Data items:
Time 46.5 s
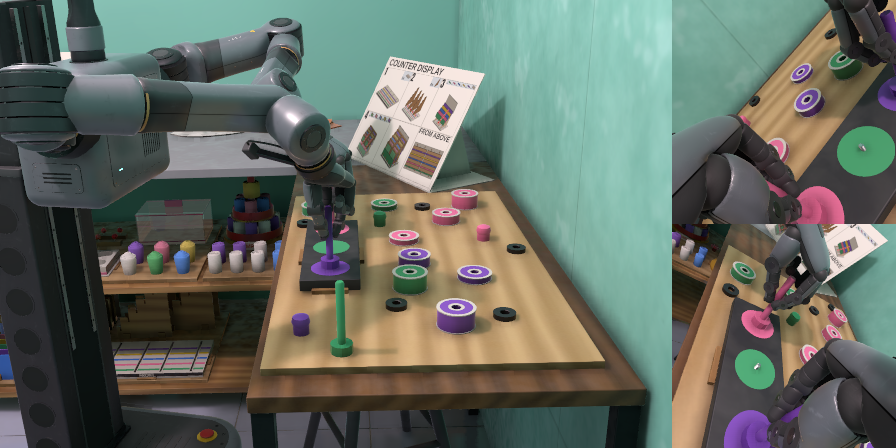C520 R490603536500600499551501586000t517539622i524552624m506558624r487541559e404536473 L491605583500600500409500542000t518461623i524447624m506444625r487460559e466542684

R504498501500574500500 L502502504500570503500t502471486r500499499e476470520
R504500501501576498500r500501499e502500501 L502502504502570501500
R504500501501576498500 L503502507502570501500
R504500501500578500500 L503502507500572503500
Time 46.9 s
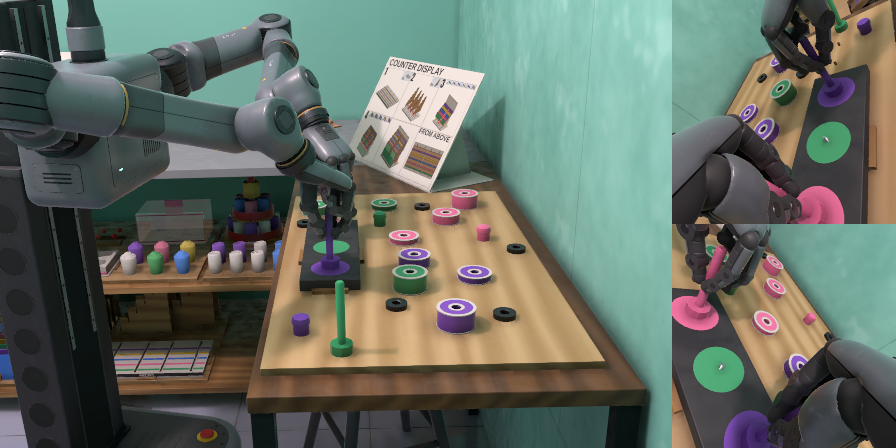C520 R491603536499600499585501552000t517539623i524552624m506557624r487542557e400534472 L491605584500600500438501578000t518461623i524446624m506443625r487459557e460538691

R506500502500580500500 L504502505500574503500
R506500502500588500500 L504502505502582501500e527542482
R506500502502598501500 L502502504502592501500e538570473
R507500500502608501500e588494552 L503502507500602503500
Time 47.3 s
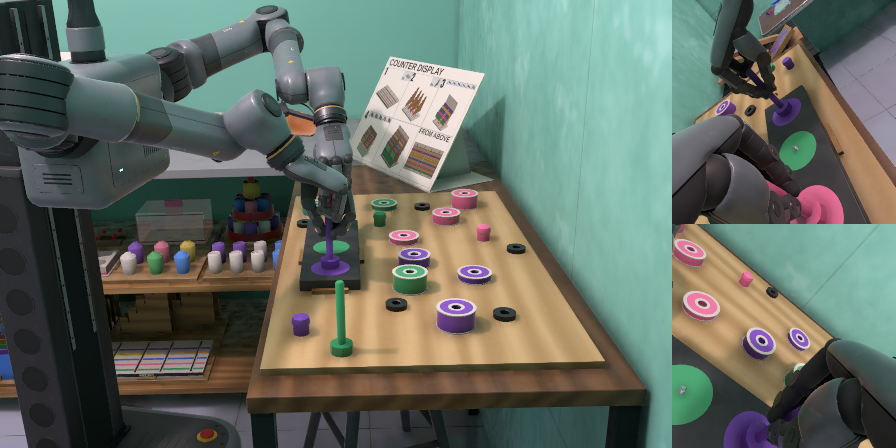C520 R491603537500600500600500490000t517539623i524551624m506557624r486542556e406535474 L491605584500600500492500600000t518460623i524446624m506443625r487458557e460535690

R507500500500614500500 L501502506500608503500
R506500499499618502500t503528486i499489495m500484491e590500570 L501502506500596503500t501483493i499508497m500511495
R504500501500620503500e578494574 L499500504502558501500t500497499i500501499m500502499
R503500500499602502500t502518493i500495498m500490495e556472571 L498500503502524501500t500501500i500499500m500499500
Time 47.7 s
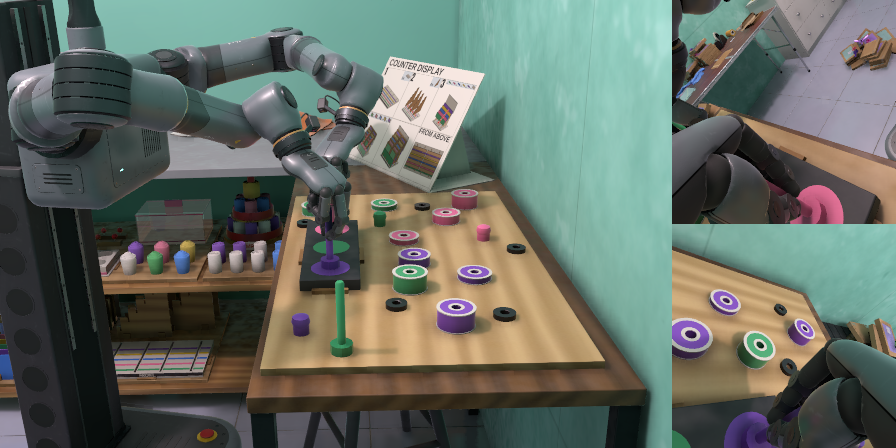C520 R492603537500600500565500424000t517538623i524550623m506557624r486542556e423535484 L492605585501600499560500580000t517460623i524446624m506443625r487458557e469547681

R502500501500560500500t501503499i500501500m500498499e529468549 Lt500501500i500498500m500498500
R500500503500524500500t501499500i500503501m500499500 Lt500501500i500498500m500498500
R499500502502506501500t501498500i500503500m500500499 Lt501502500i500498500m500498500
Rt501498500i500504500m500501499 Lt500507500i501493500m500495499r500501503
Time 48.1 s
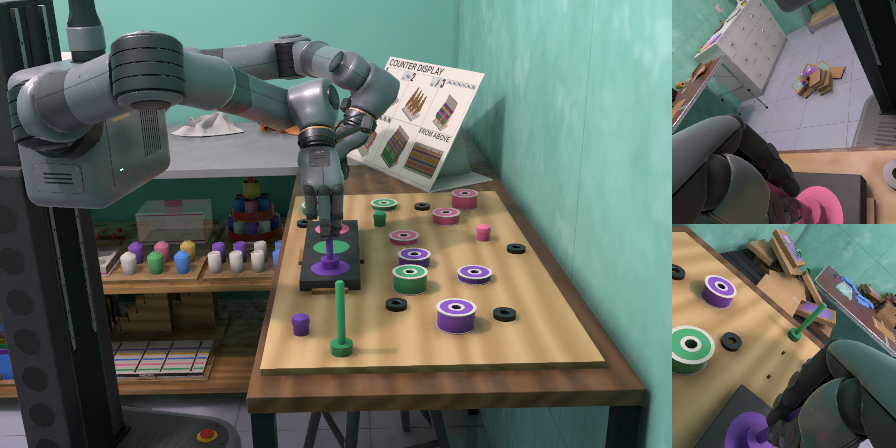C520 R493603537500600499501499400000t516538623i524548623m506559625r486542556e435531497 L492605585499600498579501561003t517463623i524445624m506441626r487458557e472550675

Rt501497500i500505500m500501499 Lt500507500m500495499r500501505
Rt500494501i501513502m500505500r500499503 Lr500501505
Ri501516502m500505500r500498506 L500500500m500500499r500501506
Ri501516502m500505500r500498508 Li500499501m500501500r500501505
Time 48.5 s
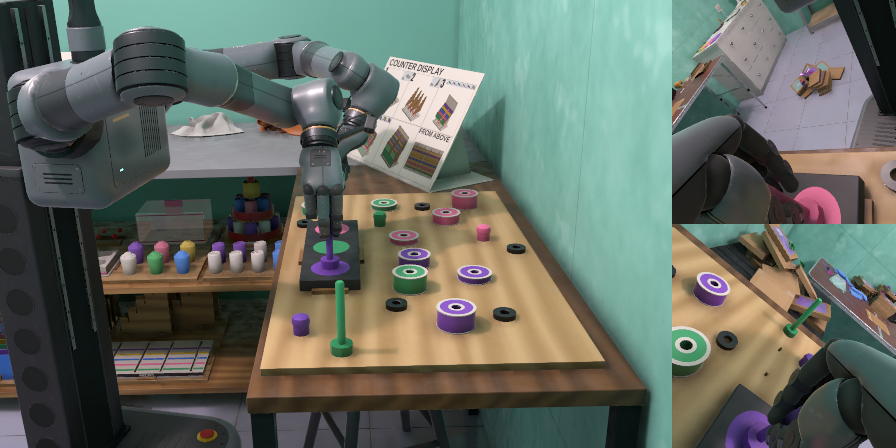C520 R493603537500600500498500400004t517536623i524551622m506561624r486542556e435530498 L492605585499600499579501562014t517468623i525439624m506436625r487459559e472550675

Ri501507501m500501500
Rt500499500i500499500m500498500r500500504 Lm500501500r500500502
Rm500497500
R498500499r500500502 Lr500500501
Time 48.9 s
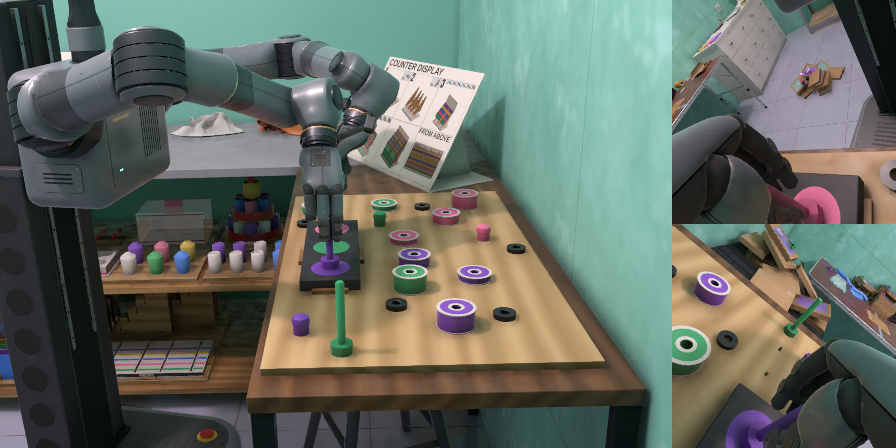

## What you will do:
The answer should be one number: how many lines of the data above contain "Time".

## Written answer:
7